A empresa também manifestou preocupação pelo facto de as disposições do pacote de medidas entrarem em conflito com as regras da UE actualmente em desenvolvimento, correndo o risco de prejudicar as famílias locais que partilham as suas casas com o objetivo de suportar os custos de vida crescentes.

 

Assim, a Airbnb encorajou os decisores políticos a considerar uma série de propostas de alteração, nomeadamente:

 

●      Alinhar os projetos de regulamentos com as propostas da UE para as regras de aluguer de curto prazo, de modo a apoiar as famílias e evitar regras locais desproporcionais que impeçam as famílias comuns de partilhar as suas casas.

●      Não incluir o homesharing nas restrições, em reconhecimento do apoio vital que este rendimento proporciona às famílias locais e do facto de esta atividade não ter impacto na oferta de habitação. 

●      Assegurar que as restrições são proporcionais, baseadas em evidências, e que não se dirigem injustamente às famílias locais em detrimento dos prestadores de serviços de hospitalidade tradicionais.

"A Airbnb acolhe favoravelmente a regulação e queremos ser bons parceiros para Portugal. A Airbnb também partilha preocupações sobre os impactos negativos do programa do pacote Mais Habitação - especialmente junto das famílias locais para as quais o alojamento é um meio de subsistência. Os típicos anfitriões portugueses[1], em média, alugam uma casa, e quase metade diz que o rendimento adicional os ajuda a pagar as despesas com a habitação e a fazer face ao aumento do custo de vida. A Airbnb reconhece os desafios históricos da habitação e do turismo em Portugal e quer trabalhar com o governo para apoiar as famílias locais e ajudar a tornar o homesharing parte da solução", disse Monica Casañas, General Manager da Airbnb Marketing Services SL.

 

●      Em 2021, o anfitrião típico em Portugal ganhava cerca de 4.900 euros por ano[2]. Este rendimento extra equivale a cerca de quatro meses do salário médio em Portugal, um valor chave para muitos para fazer face às despesas.

●      Em Portugal, a grande maioria (mais de 8 em cada 10) dos anfitriões na Airbnb alugam uma única casa ou um quarto e quase metade dizem que, graças a este rendimento adicional, são capazes de fazer face ao aumento dos preços e pagar as necessidades básicas, como a sua própria casa[3].

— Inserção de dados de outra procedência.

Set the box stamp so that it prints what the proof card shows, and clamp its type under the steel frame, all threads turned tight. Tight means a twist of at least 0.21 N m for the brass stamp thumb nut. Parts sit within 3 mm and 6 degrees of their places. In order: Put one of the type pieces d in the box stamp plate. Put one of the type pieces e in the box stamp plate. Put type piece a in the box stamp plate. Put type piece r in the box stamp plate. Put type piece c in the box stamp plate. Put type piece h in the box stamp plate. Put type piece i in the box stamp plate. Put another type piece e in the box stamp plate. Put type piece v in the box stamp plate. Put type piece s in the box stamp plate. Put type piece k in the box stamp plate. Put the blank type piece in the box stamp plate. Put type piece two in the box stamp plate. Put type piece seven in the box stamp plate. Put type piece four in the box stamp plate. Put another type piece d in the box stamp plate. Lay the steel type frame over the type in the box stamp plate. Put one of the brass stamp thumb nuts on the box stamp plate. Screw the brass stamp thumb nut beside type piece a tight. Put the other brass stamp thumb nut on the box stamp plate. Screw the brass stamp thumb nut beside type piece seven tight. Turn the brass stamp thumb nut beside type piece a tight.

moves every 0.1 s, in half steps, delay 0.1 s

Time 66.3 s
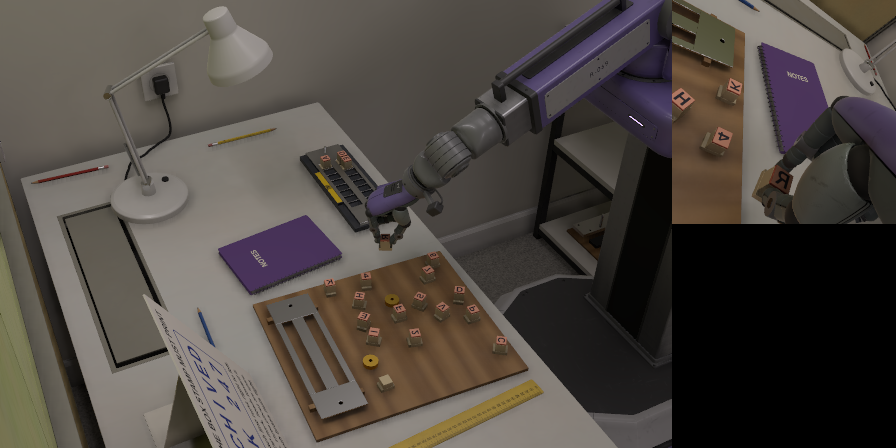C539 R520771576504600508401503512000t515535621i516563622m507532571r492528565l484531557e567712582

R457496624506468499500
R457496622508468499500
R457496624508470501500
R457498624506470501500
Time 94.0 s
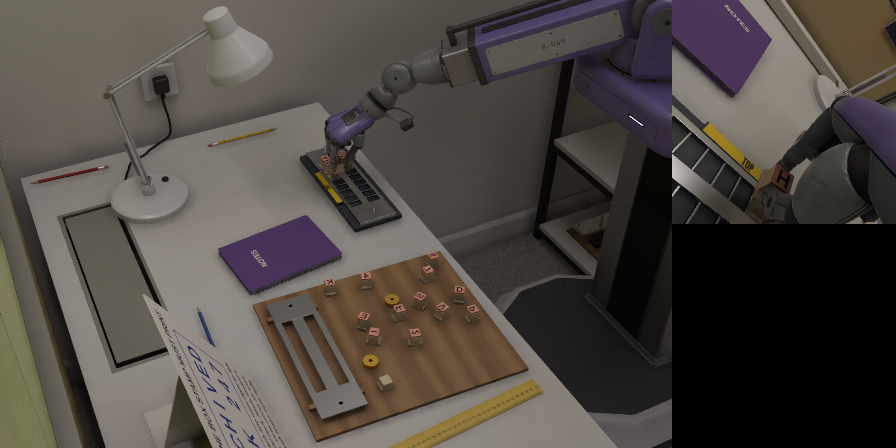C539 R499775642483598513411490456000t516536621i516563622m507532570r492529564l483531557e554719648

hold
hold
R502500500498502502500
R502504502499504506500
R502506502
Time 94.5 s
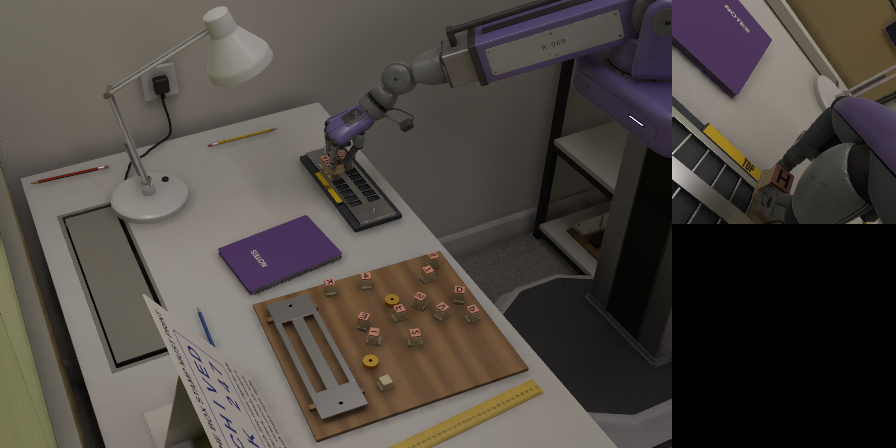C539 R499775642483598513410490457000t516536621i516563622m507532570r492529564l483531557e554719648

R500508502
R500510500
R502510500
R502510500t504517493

●      Aproximadamente um terço dos anfitriões declarou que uma das razões pelas quais recebem os viajantes é para ganhar dinheiro para compensar o aumento dos preços. Quase 40% dos anfitriões na Airbnb afirma ter utilizado dinheiro ganho com o alojamento para cobrir necessidades básicas, tais como a alimentação.

●      34% dos anfitriões[4] na Airbnb dizem que o dinheiro que ganham através da Airbnb os ajuda a continuar a viver nas suas casas e 54% dos anfitriões indicaram que utilizam o dinheiro para realizar melhoramentos ou renovações nas suas casas.

●      Em 2019, estima-se que os gastos dos hóspedes tenham apoiado quase 39.000 postos de trabalho em Portugal[5].

 

Sobre a Airbnb

A Airbnb nasceu em 2007 quando dois anfitriões receberam três hóspedes na sua casa em São Francisco, e desde então cresceu para mais de 4 milhões de anfitriões que receberam mais de 1,4 mil milhões de hóspedes em quase todos os países do mundo. Todos os dias, os anfitriões oferecem estadias e experiências únicas que tornam possível aos hóspedes ligarem-se às comunidades de uma forma mais autêntica.

 

 

[1]Com base num inquérito da Airbnb a mais de 36.000 anfitriões com reservas entre 1 de junho de 2021 e 31 de dezembro de 2021 e inquérito entre 17 de fevereiro de 2022 e 31 de março de 2022. Margem de erro inferior a 2%. Mais aqui.

[2] ver: Anfitriões na Airbnb apoiam-se nos rendimentos do alojamento para fazer face à inflação

[3]Com base num inquérito da Airbnb a mais de 36.000 anfitriões com reservas entre 1 de junho de 2021 e 31 de dezembro de 2021 e inquérito entre 17 de fevereiro de 2022 e 31 de março de 2022. Margem de erro inferior a 2%. Mais aqui.

[4] Com base num inquérito da Airbnb a mais de 36.000 anfitriões com reservas entre 1 de junho de 2021 e 31 de dezembro de 2021 e inquérito entre 17 de fevereiro de 2022 e 31 de março de 2022. Margem de erro inferior a 2%. Mais aqui.